Adrian Cohn: I love that you're positioning your team as not just the group that will execute on the translation, but also the team that does the research on the markets. The recommendation setting, or as you mentioned, you all are becoming subject matter experts on the different markets. So you're recommending the type base, that's awesome, by the way, all the cultural nuances that are going to be relevant to that market. You were just also speaking about how do you, how do you help the marketing team find customers in the different regions? By localizing keywords and figuring out what terminology would be used in searches to find your games and in different markets. That's really quite sophisticated, and it must be pretty rewarding as well to have that type of responsibility set with so many different business units in your organization. One of the things that I learned from your blog is that localization... There are a lot of complexities to it, and it is a team effort. And in a recent blog post, you posit how wonderful it would be if localization teams can use a Jedi mind trick to convince everybody to work in the way that you'd like to. But you came up with a more... Or you introduced a more practical system, a system that's widely known called the RACI system, or RACI framework rather. To enable your team and your colleagues, the other business units that you work with to understand that localization or globalization is a shared responsibility, and that it is the most effective way to keep projects on track. Tell us about your use of the... Tell us what the RACI framework is first of all, but tell us about how you're using it at King?

Miguel Sepulveda: The good thing with the RACI is that it gives a clarity about who does what and by when basically. So this is really helpful when you have cross functional teams and the matrix organizations. Because it may not be clear who has the ownership of some specific parts. And if that's not clear, it's going to be a difficult project. Because if it's not clear who owns the content or who owns the sign off of this part on that part? It's going to be a really difficult project. With RACI, basically what you do is... Who is responsible, who is accountable, with whom do you need to inform, with whom you need to consult. Because you don't need the same level of granularity with all your stakeholders in one project. You may be easily in a game, interacting simultaneously with 50, 60 people, and you don't need the same time to deliver and give the same type of information to a producer, than to a game designer, than to a marketing specialist. So when you get into discovery to say, "Okay, in this specific project, who is responsible to make a decision if there are conflicting priorities?" And you just put the EDR, the different goals, the different roles there. You put them in there. "Okay, if I'm talking about this aspect of game development, who has the sign off?" And you just cross mark that one and then you do keep writing about this. If things go in the wrong direction, who has the ownership of this? To whom we are keeping accountable? Because, that's important also, to keep people accountable of their actions. It's thinking, "Okay, who has the accountability for this part of the process?" And when you enter in the habit of asking yourself this from a private management perspective is when you start have some granularity. And then if you bring together everyone in the meeting and you say, "Hey, this is how we are going to work, this is what we are expecting from the different roles." Because we don't like any of FACI's unclear roles, unclear specifications, what's the role of this person versus this person? So when you take the time to plan that carefully, and when you reviewed that together with the rest of the stakeholders and you say, "Hey, are you comfortable with this subject, comfortable to be just in the informative?" Because we believe that this is something that due to the nature to make a decision yourself, then that's bringing a lot of clarity, so that's always good.
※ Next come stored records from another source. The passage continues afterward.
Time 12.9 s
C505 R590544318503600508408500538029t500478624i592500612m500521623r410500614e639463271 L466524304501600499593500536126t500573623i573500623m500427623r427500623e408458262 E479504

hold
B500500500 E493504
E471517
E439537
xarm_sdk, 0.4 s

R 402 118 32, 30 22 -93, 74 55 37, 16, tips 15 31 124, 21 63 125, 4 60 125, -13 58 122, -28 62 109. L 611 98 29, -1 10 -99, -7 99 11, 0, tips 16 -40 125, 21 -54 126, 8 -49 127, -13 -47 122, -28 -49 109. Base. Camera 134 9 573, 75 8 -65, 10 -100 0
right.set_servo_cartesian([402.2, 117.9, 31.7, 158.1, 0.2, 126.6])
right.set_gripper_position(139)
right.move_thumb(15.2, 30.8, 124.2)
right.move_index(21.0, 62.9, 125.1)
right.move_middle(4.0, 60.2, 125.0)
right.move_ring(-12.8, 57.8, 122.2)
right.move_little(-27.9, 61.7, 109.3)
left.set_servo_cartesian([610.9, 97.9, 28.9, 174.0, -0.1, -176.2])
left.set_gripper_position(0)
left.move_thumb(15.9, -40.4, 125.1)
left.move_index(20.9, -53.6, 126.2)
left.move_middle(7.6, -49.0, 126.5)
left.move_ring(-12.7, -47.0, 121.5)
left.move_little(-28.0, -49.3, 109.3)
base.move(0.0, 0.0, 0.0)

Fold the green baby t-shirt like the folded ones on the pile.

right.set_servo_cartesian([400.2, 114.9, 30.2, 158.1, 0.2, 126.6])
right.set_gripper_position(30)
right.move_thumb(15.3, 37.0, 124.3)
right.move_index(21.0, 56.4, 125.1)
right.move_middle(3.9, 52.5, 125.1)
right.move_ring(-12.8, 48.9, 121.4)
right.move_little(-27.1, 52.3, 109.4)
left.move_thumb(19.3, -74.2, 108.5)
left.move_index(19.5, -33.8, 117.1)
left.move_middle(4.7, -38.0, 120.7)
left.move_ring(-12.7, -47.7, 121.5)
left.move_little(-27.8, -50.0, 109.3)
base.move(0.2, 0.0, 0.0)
Adrian Cohn: When you use this at King, what results have you experienced? Is it something that you use literally every single time you get into a new game or are a new development? When and how do you use the framework?

Miguel Sepulveda: It's specifically useful with new games or with new teams? Because with the people that we've been working for a number of years, then it's clearer who does what basically. But when it's like a new game that is starting, it's a very good practice. To just start with those kickoff meetings, when we are starting to gather all the information and understand what we are doing and how we are going to work on the roadmap and all these things? It's the perfect moment. So new games and new teams is thel idea combination to put this technique into motion.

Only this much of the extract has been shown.